Sega didn't even get the boss fights right. Now that's not to say they aren't fun — they are, since in those you can actually choose between punching and shooting — but the game only has six levels (as opposed to the arcade's eight), and you'll battle palette-swapped pigmen or flamethrowing firemen on multiple occasion. Why didn't Sega keep the arcade game's ninja-like boss or its crazy lab mutant? The world may never know.

It's fun to show off my experience by making obscure comparisons, but let's be honest here. Back when I first played Dynamite Duke in 1990, I hadn't heard of "The Double Dynamites". Hell, I didn't even know Dynamite Duke was originally an arcade game until 2004. It wasn't in my arcades. My arcades only had popular games. Good games. Games like Smash TV and Strider. Classics that you could really sink your quarters into. Hell, one arcade actually had the mega-awesome Captain Commando, but not even the slimiest dive hosted Dynamite Duke.

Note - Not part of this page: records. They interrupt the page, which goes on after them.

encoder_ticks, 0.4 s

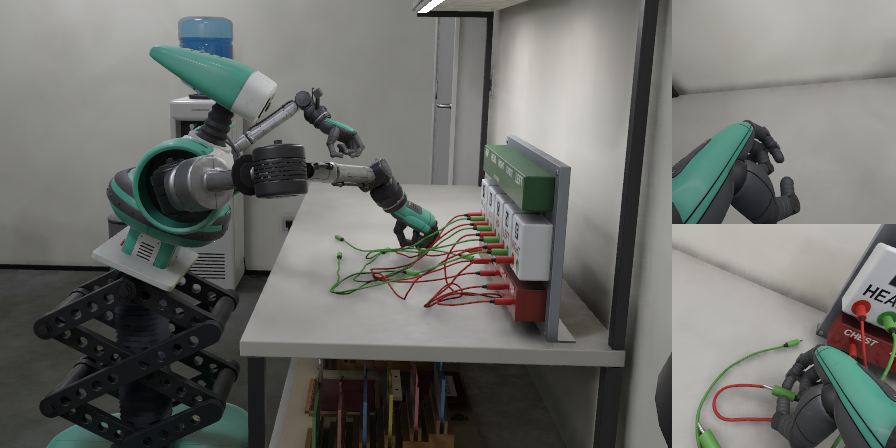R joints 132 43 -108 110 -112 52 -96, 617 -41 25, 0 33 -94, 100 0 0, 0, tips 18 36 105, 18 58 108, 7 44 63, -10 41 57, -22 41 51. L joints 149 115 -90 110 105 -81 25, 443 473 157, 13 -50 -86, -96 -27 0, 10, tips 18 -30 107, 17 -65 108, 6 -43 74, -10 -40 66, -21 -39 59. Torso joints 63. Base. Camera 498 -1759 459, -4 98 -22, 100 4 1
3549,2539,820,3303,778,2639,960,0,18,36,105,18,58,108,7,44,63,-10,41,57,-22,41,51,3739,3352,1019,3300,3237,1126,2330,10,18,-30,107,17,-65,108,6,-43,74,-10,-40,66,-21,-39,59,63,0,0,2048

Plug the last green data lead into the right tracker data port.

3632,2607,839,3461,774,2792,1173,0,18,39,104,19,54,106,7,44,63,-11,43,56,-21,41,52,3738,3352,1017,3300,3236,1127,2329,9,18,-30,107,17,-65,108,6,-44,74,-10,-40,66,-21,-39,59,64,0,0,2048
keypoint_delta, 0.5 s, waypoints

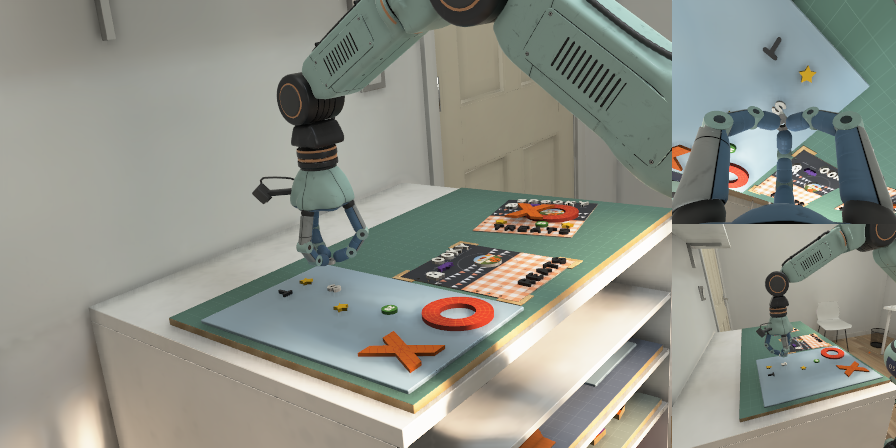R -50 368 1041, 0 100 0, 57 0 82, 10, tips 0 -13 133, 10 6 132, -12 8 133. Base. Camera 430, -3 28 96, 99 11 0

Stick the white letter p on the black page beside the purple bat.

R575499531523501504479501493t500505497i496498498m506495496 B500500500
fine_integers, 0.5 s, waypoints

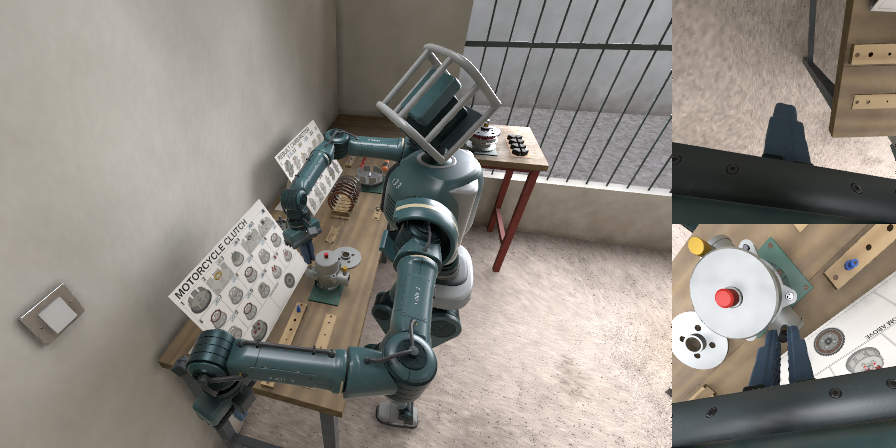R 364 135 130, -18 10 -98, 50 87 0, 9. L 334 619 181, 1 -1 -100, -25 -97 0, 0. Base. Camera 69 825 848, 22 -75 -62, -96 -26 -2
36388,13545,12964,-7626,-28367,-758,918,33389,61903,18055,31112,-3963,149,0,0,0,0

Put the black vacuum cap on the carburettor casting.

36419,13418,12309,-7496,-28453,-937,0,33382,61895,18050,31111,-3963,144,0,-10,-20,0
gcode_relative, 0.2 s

So for all my extensive research (translation: I looked at some arcade screenshots), the Genesis port remains my only experience with Dynamite Duke. And it would have remained a great experience forever if not for my friends who did their best to ruin my innocent fun. SNES-loving friends. Friends who pointed out that the sticks of dynamite strongly resemble ketchup bottles, and the big red bombs hurled by grenadiers look more like Christmas ornaments than any kind of incendiary device. I don't know about you, but I have a hard time taking a military action game seriously when enemy soldiers attack with ketchup and holiday decorations. Dynamite Duke is fun, but it's far from classic.

//Zig



zigfried's avatar
Staff review by Zigfried (November 16, 2005)

Zigfried likes writing about whales and angry seamen, and often does so at the local pub.